Has anyone ever tried drying the desiccant you keep in your AMS, in the AMS? I’ve read that the drying time is 8 - 12 hours for desiccant, but it’s at a temperature in the 300s (F). Filament is around the same time frame, but nowhere near the temperature… So I don’t think it’ll melt, but I can’t help but wonderful if it’d be effective?
Had anyone tried it?
What? I dry my desiccant in an AirFryer, 40min with 80C/175F.
I find AMS2 unsuitable for this purpose. They don’t get particularly hot, take far too long and the printer has to be running at the same time. So even more pointless waste of electricity.
I tried it in the AMS HT, which gets hotter – and even there, the desiccant was still black after 3 hours. I’ll stick with 40 minutes in the AirFryer.
The reason I ask is because I hadn’t done the research yet and I had been taking my desiccant cases out of my AMS when drying my filament. Then I found out it wouldn’t get too hot, so I’ll be leaving them in from now on, but I was curious if the filament drying process would also be effective for the dessicant.
Air fryer, 175° F, 40 minutes. Is that on bake?
An AirFryer is nothing more than a mini oven, so can it do anything else besides baking? Mine has one heating element inside (top), and I can set the temperature and time. That’s it.
It’s too cold.

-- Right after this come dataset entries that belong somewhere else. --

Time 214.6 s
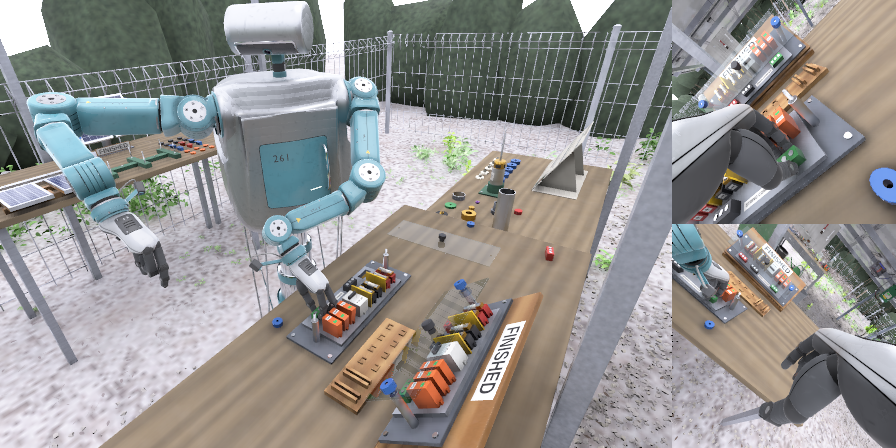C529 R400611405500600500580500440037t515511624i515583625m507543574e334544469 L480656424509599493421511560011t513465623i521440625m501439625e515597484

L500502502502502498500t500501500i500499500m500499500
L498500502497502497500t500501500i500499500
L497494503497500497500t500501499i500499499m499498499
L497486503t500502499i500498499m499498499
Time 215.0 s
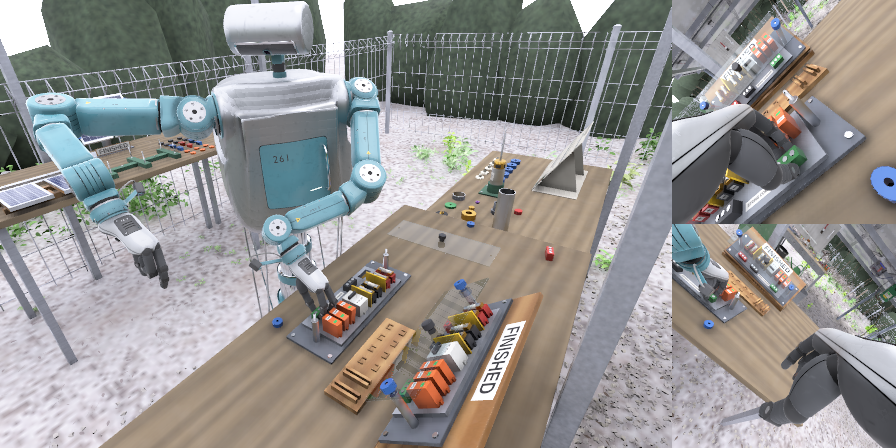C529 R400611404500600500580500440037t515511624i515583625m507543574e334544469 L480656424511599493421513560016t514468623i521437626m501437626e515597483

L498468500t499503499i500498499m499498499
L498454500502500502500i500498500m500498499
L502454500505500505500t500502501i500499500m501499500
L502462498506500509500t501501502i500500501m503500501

Some people will tell you it works, because desiccant will turn orange (if it has color indicator), but this point is FAR away from being dry.
If I dry my desiccant in an oven at 120°C, it takes several hours after that point before its really dry. You can simply test it by holding a piece of glass against it. If the glass starts to fog, your desiccant is still wet
Also, never use your regular kitchen oven for this.

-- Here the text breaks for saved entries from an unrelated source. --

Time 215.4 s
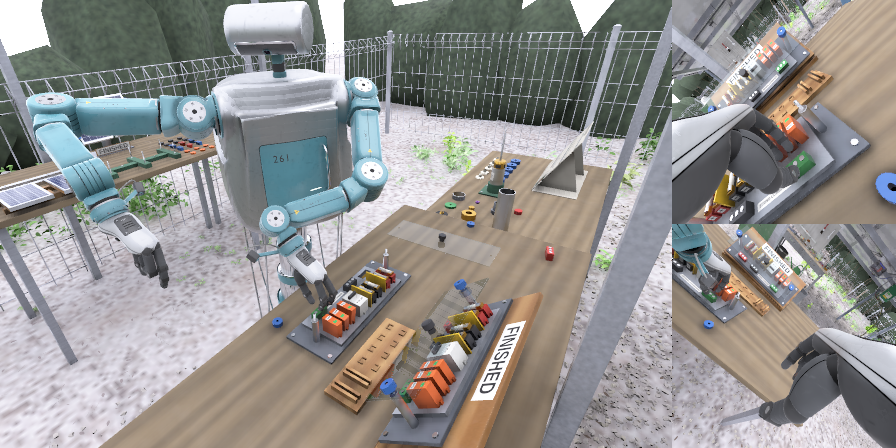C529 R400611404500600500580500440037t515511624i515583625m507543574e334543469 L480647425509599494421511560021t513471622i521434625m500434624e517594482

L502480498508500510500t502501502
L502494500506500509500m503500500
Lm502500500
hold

30 minutes on defrost cycle in the microwave dries desiccant as well. You can leave the desiccant in the AMS as long as the containers were made from PETG, I think PLA will deform and you might not ever get them out again.

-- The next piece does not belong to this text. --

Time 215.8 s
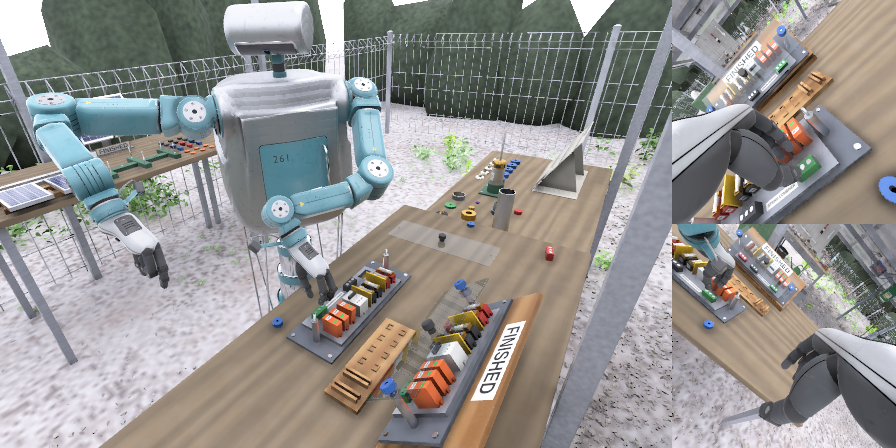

I have run 8 hour dry cycles with just the rear desiccant bags, took the levels down from high 30’s to low teens, but went right back up due to not enough desiccant. Once I added the 5 containers in front and the full slot one for the rear, they sit at 10%. Thats probably as low as they can go so don’t know how low they dry to.
Why not?
How is the microwave OK but not the oven?
Also my microwave has a convection oven function, so is that OK as it’s both a microwave and an oven
some of the color changing ones specifically are toxic, wouldn’t want to mix particles adhering to the inside of the oven getting into your food.
I asked AI what to use for drying silica, here it was CoPilot said
Popular Methods for Drying Silica Gel
- Dedicated Toaster Oven
• Many users buy a cheap toaster oven (often under $30) and use it exclusively for desiccant drying.
• Set to 250°F (121°C) for 2–3 hours.
• Ideal for color-changing silica gel—watch for the beads to return to their dry color.
• Often placed outside or in a garage to avoid indoor fumes. - 3D Printer Heated Bed
• Some Bambu Lab users dry silica gel directly on the printer’s hotbed at 100°C for ~1 hour.
• Works well for small batches, especially if you print a custom tray or rack.
• Not as thorough as oven drying, but avoids food contamination. - Filament Dryers
• Compact filament dryers (like the Sunlu or PrintDry) can be repurposed for silica gel.
• Works best for small batches or satchels.
• Be cautious with printed containers—PETG or ASA may deform if temps exceed their glass transition point. - Microwave (with caution)
• Some use microwaves at low power (e.g., 600W) for short bursts.
• Risk of overheating or melting containers—especially printed ones.
• Only recommended for color-changing silica with clear microwave-safe instructions.
AI responses should be checked for accuracy.
Imagine what PLA would do!
Microwave ovens are cheap, a small $80 one is all you need. I have one in my shop for warming up epoxy resin. I doubt desiccant would have anywhere near the smell of epoxy.
Last week I needed to dry a refill role of ABS and I didn’t have any high temp spool around. I grabbed some ~5-year old Prusa PETG. Dried it, then printed spools. I then dried the ABS in my Creality X4 set to 80c. A few hours later I check the filament and the spool was completely deformed, almost like it was PLA. I don’t know if it was mislabeled (PETG was printed on the black hex spool from Prusa) or just got old? (doubt that it would change the characteristics that much?)
Now I’m gun-shy with PETG and high temp and I use ABS or ASA
I do it when I do not have anything printing overnight. You have to use the PETG option and after 8 hours, it barely turns a bit of dark orange, but it was good enough for me until the next regeneration cycle.
A word of caution though, be sure your desiccant containers are securely closed and do not open during drying, I’ve had one spill and it was a big pain to clean up.
You do realize that the glass transition temperature for PETG is 80C, right? It is dried at 65C. No surprise your PETG spools softened at 80C. Your PETG spools would have been fine drying PETG filament.